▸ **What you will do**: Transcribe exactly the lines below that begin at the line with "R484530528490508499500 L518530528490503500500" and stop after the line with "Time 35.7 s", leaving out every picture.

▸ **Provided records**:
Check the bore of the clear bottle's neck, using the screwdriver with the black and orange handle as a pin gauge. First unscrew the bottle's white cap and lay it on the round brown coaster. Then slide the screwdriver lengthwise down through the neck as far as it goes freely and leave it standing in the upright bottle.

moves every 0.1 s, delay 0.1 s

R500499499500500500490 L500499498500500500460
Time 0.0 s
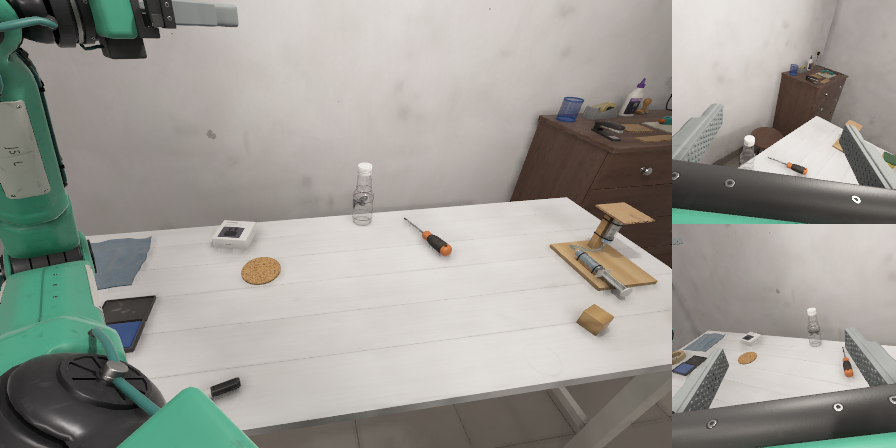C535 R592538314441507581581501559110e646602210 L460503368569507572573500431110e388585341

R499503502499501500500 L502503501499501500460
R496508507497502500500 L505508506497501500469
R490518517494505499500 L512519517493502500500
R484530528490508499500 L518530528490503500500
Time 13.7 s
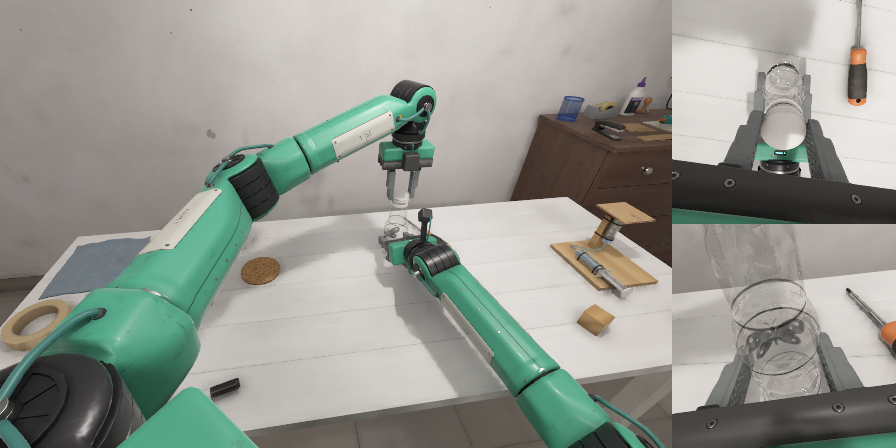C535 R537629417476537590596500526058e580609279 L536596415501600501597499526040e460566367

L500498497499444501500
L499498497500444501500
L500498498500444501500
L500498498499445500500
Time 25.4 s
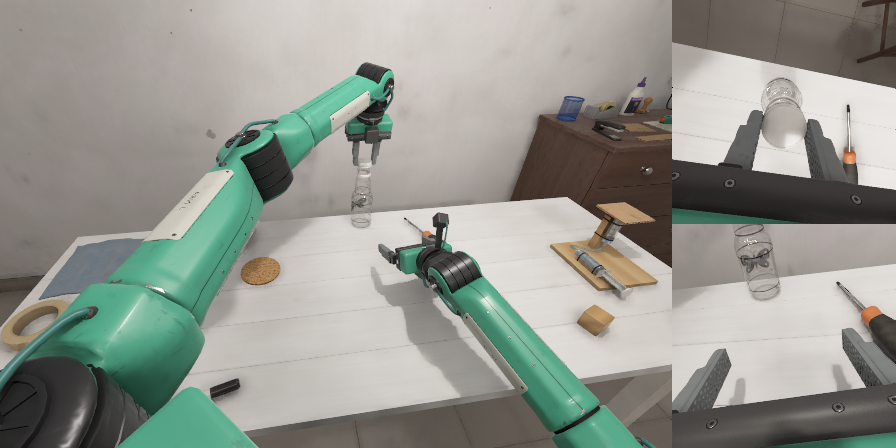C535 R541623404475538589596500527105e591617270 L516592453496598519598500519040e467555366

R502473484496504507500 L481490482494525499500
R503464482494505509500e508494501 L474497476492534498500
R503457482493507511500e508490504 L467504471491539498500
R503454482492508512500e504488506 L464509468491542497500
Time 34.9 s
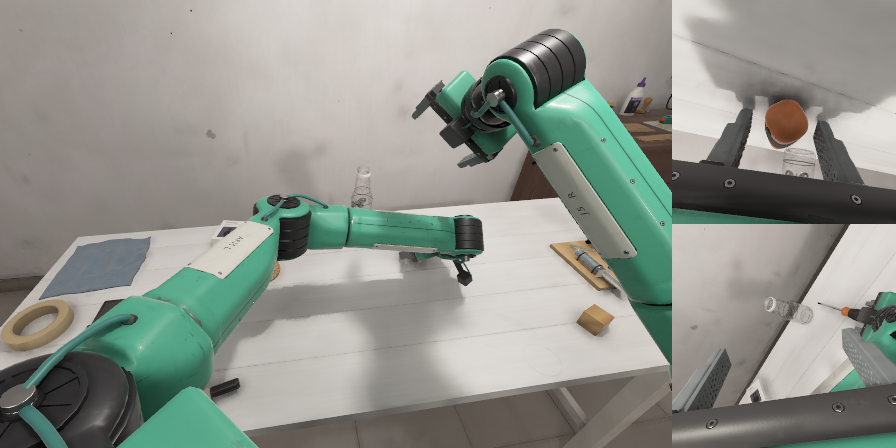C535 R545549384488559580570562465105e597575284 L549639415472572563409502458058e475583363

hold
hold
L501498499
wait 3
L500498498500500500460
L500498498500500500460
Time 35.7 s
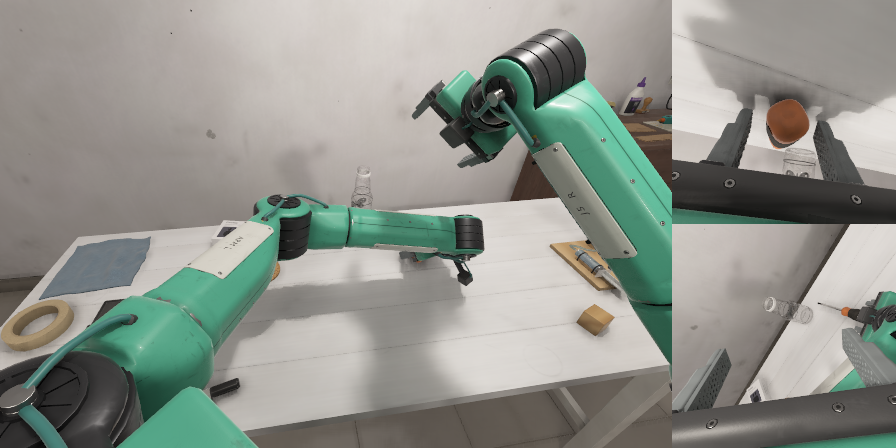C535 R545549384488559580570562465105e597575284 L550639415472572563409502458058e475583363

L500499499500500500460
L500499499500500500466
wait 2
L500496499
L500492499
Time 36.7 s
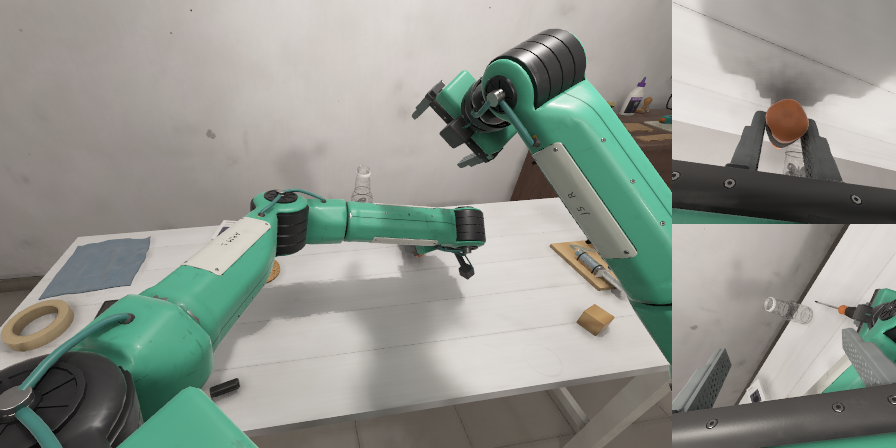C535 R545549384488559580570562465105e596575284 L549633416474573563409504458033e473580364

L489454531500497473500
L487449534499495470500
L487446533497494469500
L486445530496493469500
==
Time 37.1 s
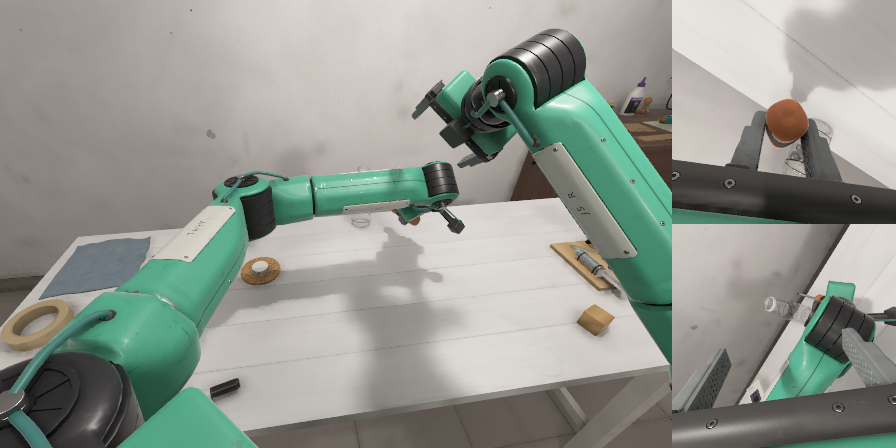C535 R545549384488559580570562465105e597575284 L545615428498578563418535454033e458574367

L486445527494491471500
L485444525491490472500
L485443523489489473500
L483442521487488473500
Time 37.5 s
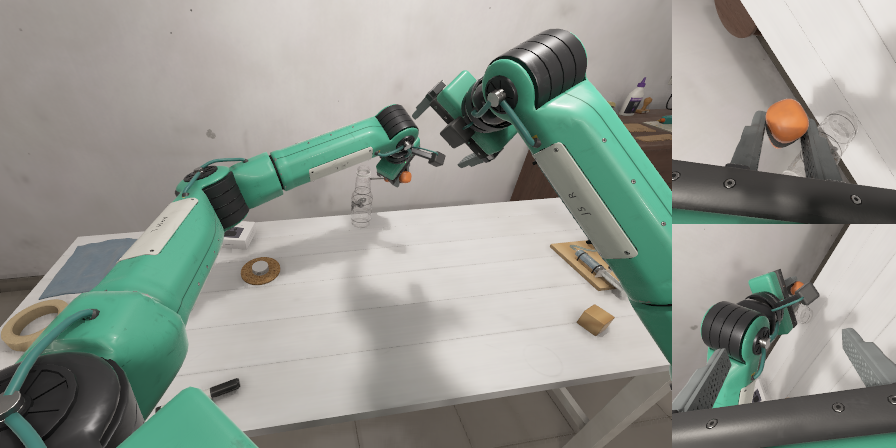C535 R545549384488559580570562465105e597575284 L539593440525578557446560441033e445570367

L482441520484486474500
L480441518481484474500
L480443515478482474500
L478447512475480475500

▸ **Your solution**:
R484530528490508499500 L518530528490503500500
Time 13.7 s
C535 R537629417476537590596500526058e580609279 L536596415501600501597499526040e460566367

L500498497499444501500
L499498497500444501500
L500498498500444501500
L500498498499445500500
Time 25.4 s
C535 R541623404475538589596500527105e591617270 L516592453496598519598500519040e467555366

R502473484496504507500 L481490482494525499500
R503464482494505509500e508494501 L474497476492534498500
R503457482493507511500e508490504 L467504471491539498500
R503454482492508512500e504488506 L464509468491542497500
Time 34.9 s
C535 R545549384488559580570562465105e597575284 L549639415472572563409502458058e475583363

hold
hold
L501498499
wait 3
L500498498500500500460
L500498498500500500460
Time 35.7 s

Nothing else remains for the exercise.